Road to Victory 2024 Presidential Election
The 2024 Presidential Election is coming up this year so I thought it would be interesting to visit this topic for my Python EDA(Exploratory Data Analysis) project.
Running a political campaign might seem to be very different from running a business, but the two have a lot in common. A political campaign has to deal with limited resources to deploy within a limited time frame just like any other business. That being said, inevitably, deciding which states to prioritize is crucial for campaign managers.
I approached this overarching question by looking at it through two different lenses. First of all, I explored how the electoral votes are distributed among states and which states seem to hold more "deciding power" during the election. Second of all, I took a deep dive into the historical election results to see how the political landscape changed over the past few decades. That included identifying the swing states and the battleground states. Given limited resources, it makes sense for candidates to prioritize states that hold a lot of "deciding power" and present a chance to win.
For this project, I primarily focused on the Democratic Party and the Republican Party as they are the two major parties that dominate the presidential election. Last, but not least, I was interested in finding out if there is any correlation between voter demographics and the party they voted for during an election. We will get to that part later.

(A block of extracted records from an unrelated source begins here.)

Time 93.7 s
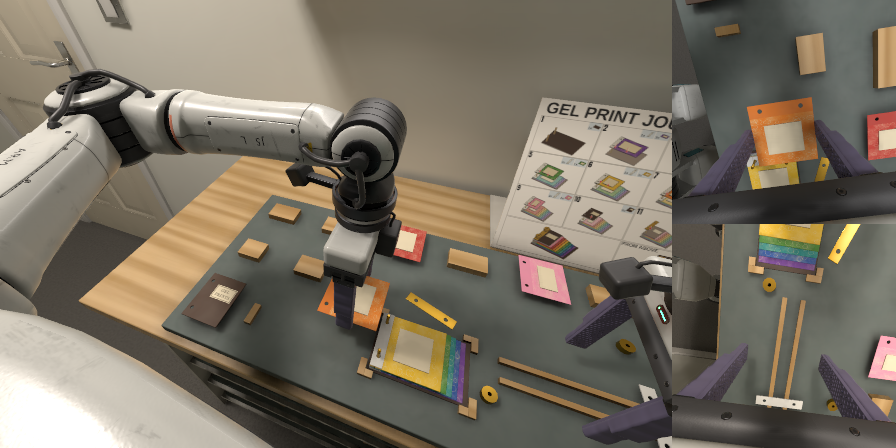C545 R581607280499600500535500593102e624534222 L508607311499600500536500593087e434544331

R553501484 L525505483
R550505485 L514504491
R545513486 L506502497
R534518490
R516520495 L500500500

The dataset I used for the first two parts of the analysis is the U.S. President 1976–2020 election results published by MIT Election Data and Science Lab. While this dataset is very clean and organized to begin with, it has very few features. Consequently, the biggest challenge for me was to come up with new features that are going to help us with the analysis. I also added several state level data points, including the number of Electoral votes, 2022 citizen and total population, and 2022 GDP in USD to the dataset.
For the third part of the analysis, I used the 2016, 2018, 2020 and 2022 Validated Voter Demographics Table published by Pew Research Center. Notice that they only published the summary table so I do not have access to the underlying data where voter demographics is linked to the voter behavior during an election. This limited my ability to run any logistic regression models to predict voter behavior in this project. However, patterns can still be identified just by analyzing the summary table. I looked into how features such as gender, age, race, education, religion status and community type affected the party voters voted for during an election in this part of the analysis.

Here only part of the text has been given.